In an exact contradiction to the title, prototyping is not a myth. My understanding towards it differs in that very aspect, wherein, prototyping in the way I learnt it, is not how the real world of engineering and design prototyping functions. Things are a bit more complex, and layered. This piece is an attempt to examine the practices around:

  1. Figma / Powerpoint Prototyping
  2. Stateful Prototyping
  3. Microinteraction Prototyping

While when I first played around on Figma as a college kid, it was both fun and a sense of vow to see how “Smart” Animate affected change, and produced an effect of change of state.

If interaction within an UI layer can be represented at its most atomic level, we can see that there is an action, which in turn causes its constituent components to change, in this case, a button in its default state turning into a different colour as it is being pressed.

If interaction within an UI layer can be represented at its most atomic level, we can see that there is an action, which in turn causes its constituent components to change, in this case, a button in its default state turning into a different colour as it is being pressed.

What the surface represented was a change of state, or some sort of change, from a lighter shade of blue, to a darker shade of blue.

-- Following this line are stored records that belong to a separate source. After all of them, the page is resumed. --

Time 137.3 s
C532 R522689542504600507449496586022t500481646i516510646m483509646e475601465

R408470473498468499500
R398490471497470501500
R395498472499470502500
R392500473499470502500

The three keywords that can be understood:

  1. The Subject - the molecular unit, in the above example, a button.
  2. The Surface / Interaction unit - The relevant unit of the subject where the state change is reflected.
  3. The State - The primary, and resultant forms of existence for the said unit
  4. Interaction - The irreversible change that takes place post a stimulus in the environment

Why Figma Prototyping ≠ Prototyping

I can sound like a person who takes very hot takes, and call Figma prototyping as glorified slide-making, without a central object model, hence lacking any real interaction value.

But with the recent changes to the variable modes, inherent component states, variants, it is getting closer to modulating actual data-dense product applications.

From figma.com: If an object changes in size between frames, Figma will animate it shrinking or growing.

From figma.com: If an object changes in size between frames, Figma will animate it shrinking or growing.

What does Figma say about Smart Animate

Smart animate looks for matching layers, recognizes differences, and animates layers between frames in a prototype.